Reduce Your Stress by Saying “NO”

Reduce Your Stress by Saying NO

The ability to say “no” is a major issue for people who are overly stressed. Perhaps your mother has asked you to take Nana to the store, but you’re in the middle of a major work project. Perhaps your best friend asks if you’d mind babysitting her children when you’ve already made plans to get a haircut. This can be overwhelming for many people. So go ahead and reduce your stress by saying “no.”

There is no reason why you should say “Yes” to everyone. There are numerous occasions when you should decline them. You’re a people pleaser if you find yourself agreeing to do things you don’t want to do. It may appear to be a desirable trait, but it is a major source of stress.

You Can’t Please Everyone

People pleasers prioritize the needs of others over their own. They are preoccupied with what other people want, think, or require, and they spend a lot of time doing things for others. They rarely do things for themselves, and when they do, they feel guilty. Being a people pleaser is exhausting.

People pleasers refrain from expressing their true feelings. They don’t ask for what they want if they think someone will be upset with them. Despite this, they frequently spend time with people who are unconcerned about their needs. People pleasers are often driven to make insensitive or unhappy people feel better, even if it means putting themselves in danger.

Constantly trying to please others is exhausting, and many people-pleasers experience anxiety, worry, unhappiness, and exhaustion regularly. They may be perplexed as to why no one does anything for them when they do so much for others but do not ask for what they require.

A people pleaser may believe that if they ask someone for help and that person agrees, that person is doing so out of obligation rather than desire. The reasoning goes that if they truly wanted to help, they would have offered without my prompting.

This way of thinking occurs because people pleasers feel obligated to assist and do not always do things they want to. Unfortunately, people pleasers have been taught that their worth is determined by how much they do for others.

You’re Not Selfish

When they do take time for themselves, they feel selfish, indulgent, and guilty, which is why they are constantly on the move, rushing to complete tasks. People pleasers are often the first to be asked to do things because they accomplish so much and are easy to get along with – they are vulnerable to being taken advantage of.

People pleasers were most likely raised in homes where their needs and feelings were not valued or respected.

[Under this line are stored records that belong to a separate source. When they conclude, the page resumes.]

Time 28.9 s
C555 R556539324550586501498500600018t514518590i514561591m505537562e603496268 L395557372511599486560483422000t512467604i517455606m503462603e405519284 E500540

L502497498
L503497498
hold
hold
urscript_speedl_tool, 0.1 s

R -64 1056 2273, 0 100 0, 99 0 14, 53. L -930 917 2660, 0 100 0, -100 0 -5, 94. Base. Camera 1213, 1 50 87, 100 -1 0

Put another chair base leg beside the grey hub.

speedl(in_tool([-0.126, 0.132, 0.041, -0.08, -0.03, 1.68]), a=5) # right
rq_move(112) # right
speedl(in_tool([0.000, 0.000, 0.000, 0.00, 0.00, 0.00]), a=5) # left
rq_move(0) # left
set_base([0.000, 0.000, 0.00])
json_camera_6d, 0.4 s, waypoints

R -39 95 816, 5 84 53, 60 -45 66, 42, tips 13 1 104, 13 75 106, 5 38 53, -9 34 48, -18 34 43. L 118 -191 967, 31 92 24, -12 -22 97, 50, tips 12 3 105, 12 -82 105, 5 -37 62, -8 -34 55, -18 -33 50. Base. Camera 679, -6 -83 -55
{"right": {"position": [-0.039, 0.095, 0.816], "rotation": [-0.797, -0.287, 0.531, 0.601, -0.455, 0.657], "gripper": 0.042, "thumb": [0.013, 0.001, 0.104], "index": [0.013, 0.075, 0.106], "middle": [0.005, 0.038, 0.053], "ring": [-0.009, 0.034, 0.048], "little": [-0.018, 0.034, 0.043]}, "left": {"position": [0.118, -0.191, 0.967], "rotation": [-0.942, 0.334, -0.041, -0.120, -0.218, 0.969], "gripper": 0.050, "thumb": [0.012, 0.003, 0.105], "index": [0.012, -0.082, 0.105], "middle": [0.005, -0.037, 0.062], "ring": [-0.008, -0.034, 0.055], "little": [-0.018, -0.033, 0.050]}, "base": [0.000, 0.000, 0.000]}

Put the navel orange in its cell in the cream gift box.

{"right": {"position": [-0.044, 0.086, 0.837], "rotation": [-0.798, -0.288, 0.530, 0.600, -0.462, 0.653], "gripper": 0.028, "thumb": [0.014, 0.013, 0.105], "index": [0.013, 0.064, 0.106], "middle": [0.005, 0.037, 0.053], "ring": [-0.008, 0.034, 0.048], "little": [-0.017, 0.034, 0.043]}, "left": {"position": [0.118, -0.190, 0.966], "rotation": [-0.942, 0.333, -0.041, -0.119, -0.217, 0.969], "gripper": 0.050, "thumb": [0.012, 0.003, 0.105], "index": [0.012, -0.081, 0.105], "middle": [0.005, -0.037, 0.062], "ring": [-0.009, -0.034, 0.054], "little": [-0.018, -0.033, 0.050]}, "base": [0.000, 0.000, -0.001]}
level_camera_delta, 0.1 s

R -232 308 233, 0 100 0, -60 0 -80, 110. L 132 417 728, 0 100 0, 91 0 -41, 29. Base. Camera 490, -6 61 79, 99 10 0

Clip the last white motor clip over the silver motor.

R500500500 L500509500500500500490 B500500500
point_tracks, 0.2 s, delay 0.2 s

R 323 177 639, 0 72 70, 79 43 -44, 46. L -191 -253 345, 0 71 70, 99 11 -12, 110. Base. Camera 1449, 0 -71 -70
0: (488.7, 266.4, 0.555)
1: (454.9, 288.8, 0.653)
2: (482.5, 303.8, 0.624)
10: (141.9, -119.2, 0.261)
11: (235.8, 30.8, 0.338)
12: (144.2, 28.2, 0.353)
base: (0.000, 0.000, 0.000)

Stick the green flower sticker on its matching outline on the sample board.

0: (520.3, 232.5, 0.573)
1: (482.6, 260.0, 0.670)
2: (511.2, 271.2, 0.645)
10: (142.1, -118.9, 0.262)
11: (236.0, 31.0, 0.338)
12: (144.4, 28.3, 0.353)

As children, they were frequently expected to respond to or care for the needs of others. Or they may have been silenced, neglected, or abused in some other way, teaching them that their feelings and needs were unimportant.

In many cultures, girls are raised to be people-pleasers, to put others’ needs ahead of their own. Most women have a certain amount of people-pleasing in them. Men who identify with their mothers frequently do so as well.

People pleasers are preoccupied with others rather than with themselves. They frequently feel empty or unsure of how they feel, what they believe, or what they want for themselves. This pattern can be altered, and it is possible to do so right now.

Start Saying “No”

To begin, practice saying NO. This is a crucial phrase! Say it as many times as you can just to hear it come out of your mouth. When you’re alone, say it aloud. Practice phrases that contain the word NO, such as “No, I can’t do that” or “No, I don’t want to go there.” Begin with simple tasks and work your way up to more difficult situations.

Stop answering with “YES” all the time. Before responding to someone’s request, try to pause or take a deep breath. You might want to respond to requests with “I’ll think about it first, and then I’ll get back to you” or “Let me check my schedule and call you back.” Use any phrase that makes you feel at ease and gives you time to think before responding with “YES”.

You will feel guilty when you begin, but this will not always be the case. Remember that your mental health is well worth the annoyance you may cause others. What matters is that you’re happy.

Do What Makes You Happy

Determine what gives you pleasure. You might enjoy reading magazines, watching videos, going to the park, or listening to music, for example. Allow yourself to do those things, and also enjoy them.

Request assistance from someone. I know it’s difficult, but you can do it! After all, everyone else is requesting favors from you. Be understanding if they decline your request. Just because you’ve always said “Yes,” doesn’t mean they have to say it every time as well.

Many people-pleasers believe that if they stop doing things for other people, no one will like them. If this occurs, you were being used, and they shouldn’t be in your life in the first place. People should enjoy your company because of who you are rather than what you do for them. You have earned the right to take time for yourself, to say “NO”, and to care for yourself without feeling guilty. Change is within your grasp – one small step at a time!